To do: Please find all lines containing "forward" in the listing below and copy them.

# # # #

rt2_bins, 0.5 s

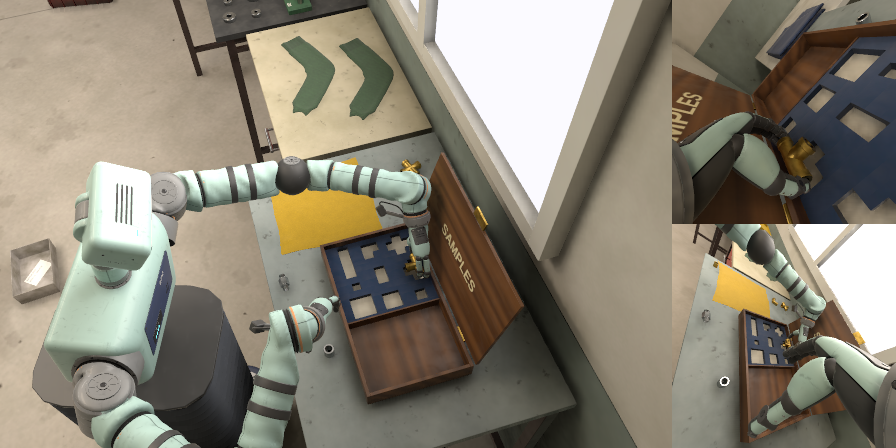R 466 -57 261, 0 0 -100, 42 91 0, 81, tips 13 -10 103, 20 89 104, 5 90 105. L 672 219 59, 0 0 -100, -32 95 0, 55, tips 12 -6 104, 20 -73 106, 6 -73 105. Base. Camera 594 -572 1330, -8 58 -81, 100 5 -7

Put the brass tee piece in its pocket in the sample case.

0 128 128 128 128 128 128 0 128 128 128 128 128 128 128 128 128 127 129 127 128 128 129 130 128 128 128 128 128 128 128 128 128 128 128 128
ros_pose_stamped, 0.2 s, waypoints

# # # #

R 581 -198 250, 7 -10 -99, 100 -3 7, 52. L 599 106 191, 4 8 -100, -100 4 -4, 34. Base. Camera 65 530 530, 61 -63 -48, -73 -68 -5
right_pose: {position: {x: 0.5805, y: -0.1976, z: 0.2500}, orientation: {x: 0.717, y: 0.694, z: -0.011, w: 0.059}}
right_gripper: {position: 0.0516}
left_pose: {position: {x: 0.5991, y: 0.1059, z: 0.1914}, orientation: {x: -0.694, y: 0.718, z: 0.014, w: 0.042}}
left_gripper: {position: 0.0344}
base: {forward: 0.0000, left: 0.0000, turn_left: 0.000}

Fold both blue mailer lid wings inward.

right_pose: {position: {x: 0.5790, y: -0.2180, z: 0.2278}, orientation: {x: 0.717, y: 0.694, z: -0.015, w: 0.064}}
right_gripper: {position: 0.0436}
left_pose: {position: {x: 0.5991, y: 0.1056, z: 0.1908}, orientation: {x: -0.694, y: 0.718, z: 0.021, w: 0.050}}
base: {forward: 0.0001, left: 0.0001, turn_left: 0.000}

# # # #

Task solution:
base: {forward: 0.0000, left: 0.0000, turn_left: 0.000}
base: {forward: 0.0001, left: 0.0001, turn_left: 0.000}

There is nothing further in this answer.